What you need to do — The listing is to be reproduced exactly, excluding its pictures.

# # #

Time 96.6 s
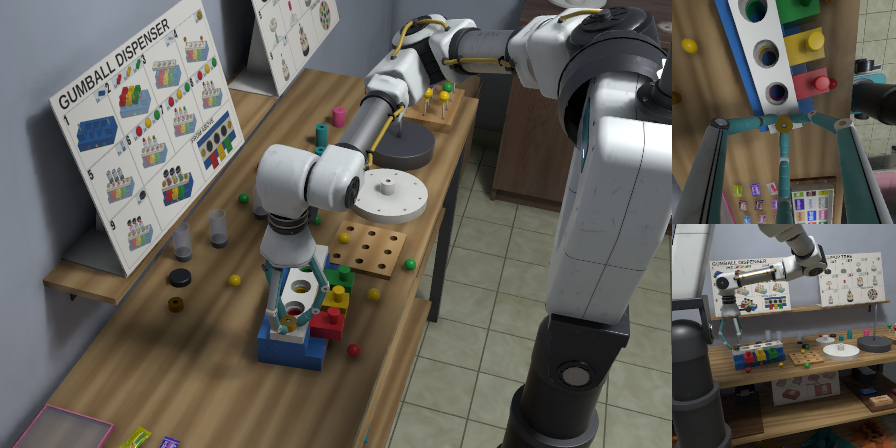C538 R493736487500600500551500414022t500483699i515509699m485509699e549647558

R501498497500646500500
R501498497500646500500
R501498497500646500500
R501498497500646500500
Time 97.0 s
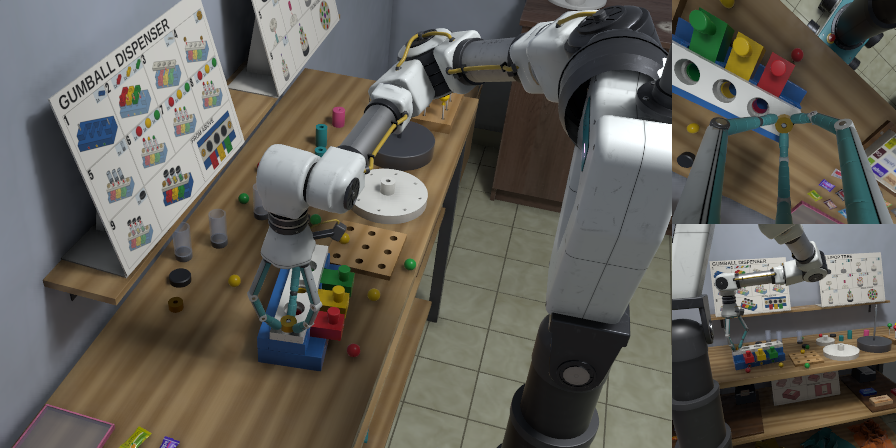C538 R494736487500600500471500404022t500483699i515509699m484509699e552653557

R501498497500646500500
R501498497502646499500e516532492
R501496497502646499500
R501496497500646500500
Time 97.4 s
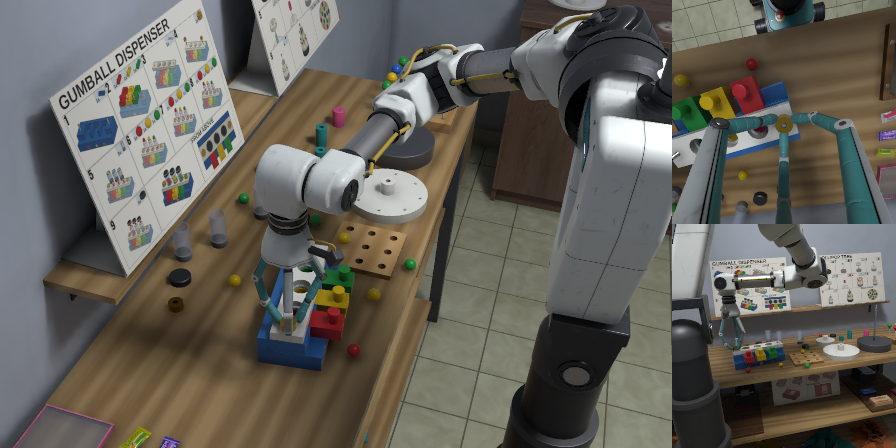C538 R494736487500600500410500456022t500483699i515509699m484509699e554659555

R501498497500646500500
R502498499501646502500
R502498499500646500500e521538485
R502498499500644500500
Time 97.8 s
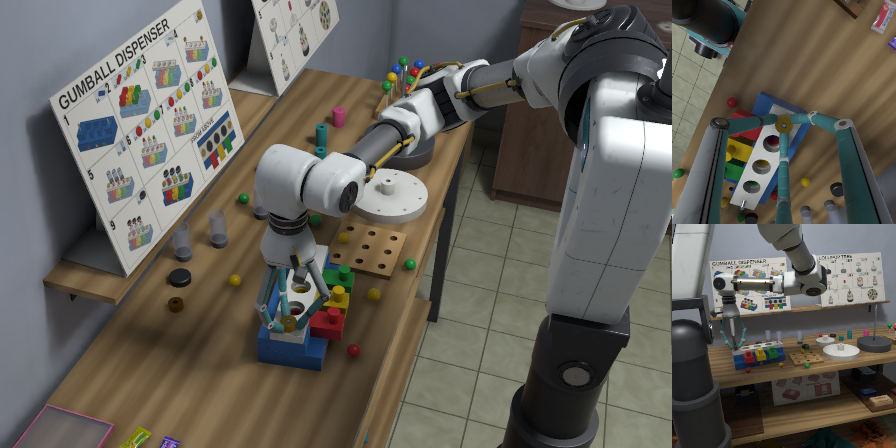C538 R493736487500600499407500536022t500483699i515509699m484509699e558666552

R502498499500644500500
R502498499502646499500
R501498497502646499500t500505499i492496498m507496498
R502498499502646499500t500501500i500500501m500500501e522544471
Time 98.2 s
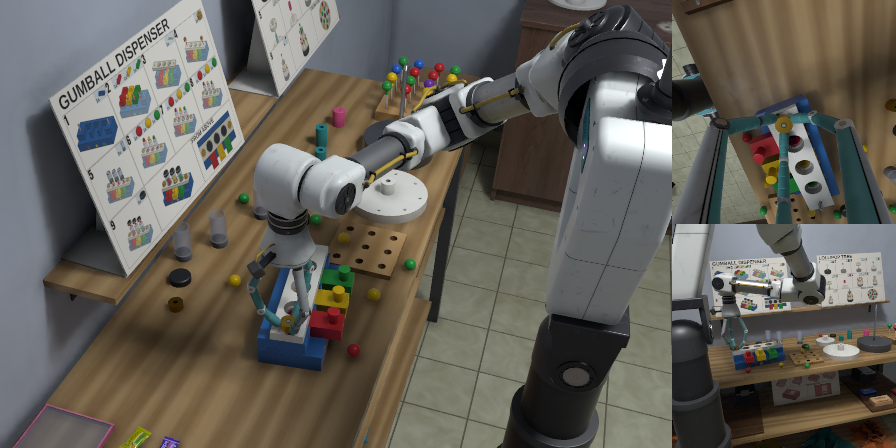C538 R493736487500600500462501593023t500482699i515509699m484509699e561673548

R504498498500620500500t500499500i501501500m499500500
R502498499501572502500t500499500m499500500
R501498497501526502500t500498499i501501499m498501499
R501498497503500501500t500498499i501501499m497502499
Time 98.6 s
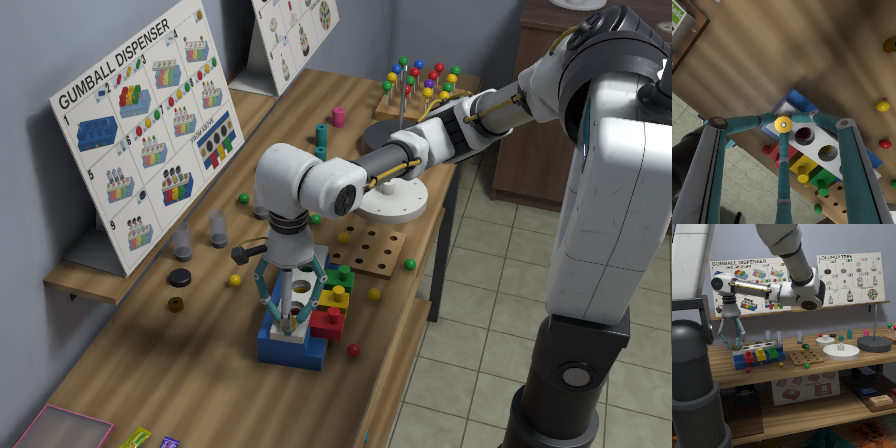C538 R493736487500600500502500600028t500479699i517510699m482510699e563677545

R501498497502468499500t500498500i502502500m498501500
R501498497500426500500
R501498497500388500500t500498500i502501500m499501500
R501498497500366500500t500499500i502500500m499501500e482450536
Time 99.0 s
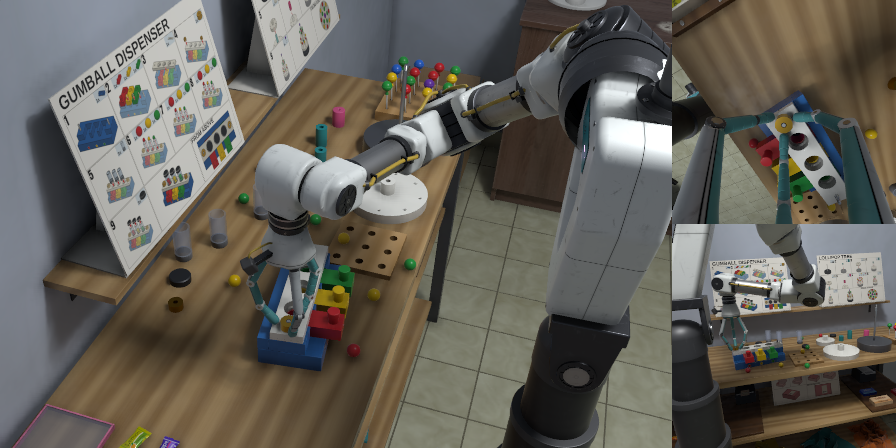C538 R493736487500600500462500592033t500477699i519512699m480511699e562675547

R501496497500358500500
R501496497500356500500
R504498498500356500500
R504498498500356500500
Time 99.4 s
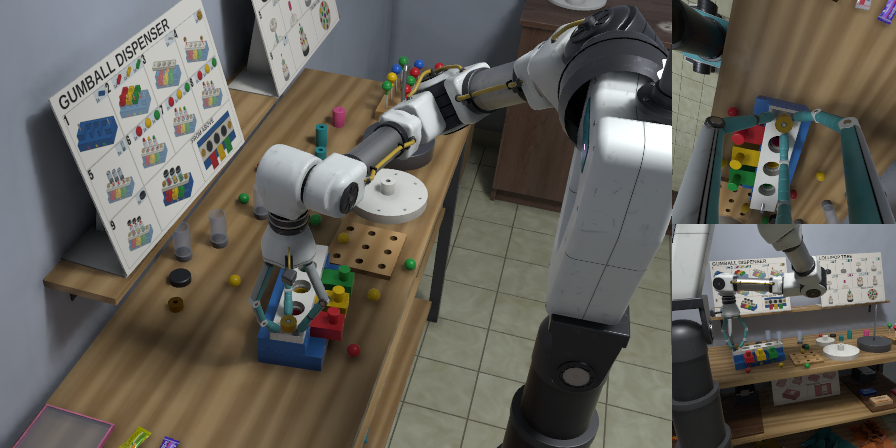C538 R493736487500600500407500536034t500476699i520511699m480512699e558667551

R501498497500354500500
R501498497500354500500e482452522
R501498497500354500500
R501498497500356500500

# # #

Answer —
Time 96.6 s
C538 R493736487500600500551500414022t500483699i515509699m485509699e549647558

R501498497500646500500
R501498497500646500500
R501498497500646500500
R501498497500646500500
Time 97.0 s
C538 R494736487500600500471500404022t500483699i515509699m484509699e552653557

R501498497500646500500
R501498497502646499500e516532492
R501496497502646499500
R501496497500646500500
Time 97.4 s
C538 R494736487500600500410500456022t500483699i515509699m484509699e554659555

R501498497500646500500
R502498499501646502500
R502498499500646500500e521538485
R502498499500644500500
Time 97.8 s
C538 R493736487500600499407500536022t500483699i515509699m484509699e558666552

R502498499500644500500
R502498499502646499500
R501498497502646499500t500505499i492496498m507496498
R502498499502646499500t500501500i500500501m500500501e522544471
Time 98.2 s
C538 R493736487500600500462501593023t500482699i515509699m484509699e561673548

R504498498500620500500t500499500i501501500m499500500
R502498499501572502500t500499500m499500500
R501498497501526502500t500498499i501501499m498501499
R501498497503500501500t500498499i501501499m497502499
Time 98.6 s
C538 R493736487500600500502500600028t500479699i517510699m482510699e563677545

R501498497502468499500t500498500i502502500m498501500
R501498497500426500500
R501498497500388500500t500498500i502501500m499501500
R501498497500366500500t500499500i502500500m499501500e482450536
Time 99.0 s
C538 R493736487500600500462500592033t500477699i519512699m480511699e562675547

R501496497500358500500
R501496497500356500500
R504498498500356500500
R504498498500356500500
Time 99.4 s
C538 R493736487500600500407500536034t500476699i520511699m480512699e558667551

R501498497500354500500
R501498497500354500500e482452522
R501498497500354500500
R501498497500356500500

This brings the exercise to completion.